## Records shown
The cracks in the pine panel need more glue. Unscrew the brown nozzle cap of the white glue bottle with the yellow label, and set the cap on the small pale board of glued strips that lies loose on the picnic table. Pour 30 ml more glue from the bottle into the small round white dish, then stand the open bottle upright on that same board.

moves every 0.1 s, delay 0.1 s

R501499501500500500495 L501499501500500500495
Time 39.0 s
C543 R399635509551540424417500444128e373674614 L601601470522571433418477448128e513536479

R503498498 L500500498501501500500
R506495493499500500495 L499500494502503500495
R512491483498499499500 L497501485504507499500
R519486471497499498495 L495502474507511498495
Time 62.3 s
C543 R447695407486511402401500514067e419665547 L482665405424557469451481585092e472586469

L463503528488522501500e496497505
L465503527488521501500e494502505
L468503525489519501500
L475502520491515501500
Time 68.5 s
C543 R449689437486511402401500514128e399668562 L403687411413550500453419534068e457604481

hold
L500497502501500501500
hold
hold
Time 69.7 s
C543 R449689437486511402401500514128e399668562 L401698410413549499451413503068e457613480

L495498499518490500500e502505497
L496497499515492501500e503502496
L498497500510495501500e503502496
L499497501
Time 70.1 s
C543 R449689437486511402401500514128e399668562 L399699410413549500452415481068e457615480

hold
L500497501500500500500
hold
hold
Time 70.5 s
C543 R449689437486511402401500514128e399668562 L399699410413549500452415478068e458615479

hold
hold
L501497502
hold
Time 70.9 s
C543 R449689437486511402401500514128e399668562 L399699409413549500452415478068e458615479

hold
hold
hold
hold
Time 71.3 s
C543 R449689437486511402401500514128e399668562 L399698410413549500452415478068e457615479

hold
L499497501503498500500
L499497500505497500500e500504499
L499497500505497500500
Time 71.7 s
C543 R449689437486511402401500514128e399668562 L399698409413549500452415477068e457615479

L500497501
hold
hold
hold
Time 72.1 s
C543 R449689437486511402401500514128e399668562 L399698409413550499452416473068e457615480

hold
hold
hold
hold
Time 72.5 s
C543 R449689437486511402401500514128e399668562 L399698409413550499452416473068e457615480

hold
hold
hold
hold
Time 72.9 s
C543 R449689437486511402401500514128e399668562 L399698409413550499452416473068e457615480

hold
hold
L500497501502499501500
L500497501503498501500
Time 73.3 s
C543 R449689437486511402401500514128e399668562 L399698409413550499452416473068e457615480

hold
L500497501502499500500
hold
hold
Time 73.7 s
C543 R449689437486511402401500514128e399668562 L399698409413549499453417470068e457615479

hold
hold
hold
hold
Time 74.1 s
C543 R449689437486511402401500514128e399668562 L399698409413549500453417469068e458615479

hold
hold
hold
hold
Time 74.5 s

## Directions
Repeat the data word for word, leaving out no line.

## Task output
The cracks in the pine panel need more glue. Unscrew the brown nozzle cap of the white glue bottle with the yellow label, and set the cap on the small pale board of glued strips that lies loose on the picnic table. Pour 30 ml more glue from the bottle into the small round white dish, then stand the open bottle upright on that same board.

moves every 0.1 s, delay 0.1 s

R501499501500500500495 L501499501500500500495
Time 39.0 s
C543 R399635509551540424417500444128e373674614 L601601470522571433418477448128e513536479

R503498498 L500500498501501500500
R506495493499500500495 L499500494502503500495
R512491483498499499500 L497501485504507499500
R519486471497499498495 L495502474507511498495
Time 62.3 s
C543 R447695407486511402401500514067e419665547 L482665405424557469451481585092e472586469

L463503528488522501500e496497505
L465503527488521501500e494502505
L468503525489519501500
L475502520491515501500
Time 68.5 s
C543 R449689437486511402401500514128e399668562 L403687411413550500453419534068e457604481

hold
L500497502501500501500
hold
hold
Time 69.7 s
C543 R449689437486511402401500514128e399668562 L401698410413549499451413503068e457613480

L495498499518490500500e502505497
L496497499515492501500e503502496
L498497500510495501500e503502496
L499497501
Time 70.1 s
C543 R449689437486511402401500514128e399668562 L399699410413549500452415481068e457615480

hold
L500497501500500500500
hold
hold
Time 70.5 s
C543 R449689437486511402401500514128e399668562 L399699410413549500452415478068e458615479

hold
hold
L501497502
hold
Time 70.9 s
C543 R449689437486511402401500514128e399668562 L399699409413549500452415478068e458615479

hold
hold
hold
hold
Time 71.3 s
C543 R449689437486511402401500514128e399668562 L399698410413549500452415478068e457615479

hold
L499497501503498500500
L499497500505497500500e500504499
L499497500505497500500
Time 71.7 s
C543 R449689437486511402401500514128e399668562 L399698409413549500452415477068e457615479

L500497501
hold
hold
hold
Time 72.1 s
C543 R449689437486511402401500514128e399668562 L399698409413550499452416473068e457615480

hold
hold
hold
hold
Time 72.5 s
C543 R449689437486511402401500514128e399668562 L399698409413550499452416473068e457615480

hold
hold
hold
hold
Time 72.9 s
C543 R449689437486511402401500514128e399668562 L399698409413550499452416473068e457615480

hold
hold
L500497501502499501500
L500497501503498501500
Time 73.3 s
C543 R449689437486511402401500514128e399668562 L399698409413550499452416473068e457615480

hold
L500497501502499500500
hold
hold
Time 73.7 s
C543 R449689437486511402401500514128e399668562 L399698409413549499453417470068e457615479

hold
hold
hold
hold
Time 74.1 s
C543 R449689437486511402401500514128e399668562 L399698409413549500453417469068e458615479

hold
hold
hold
hold
Time 74.5 s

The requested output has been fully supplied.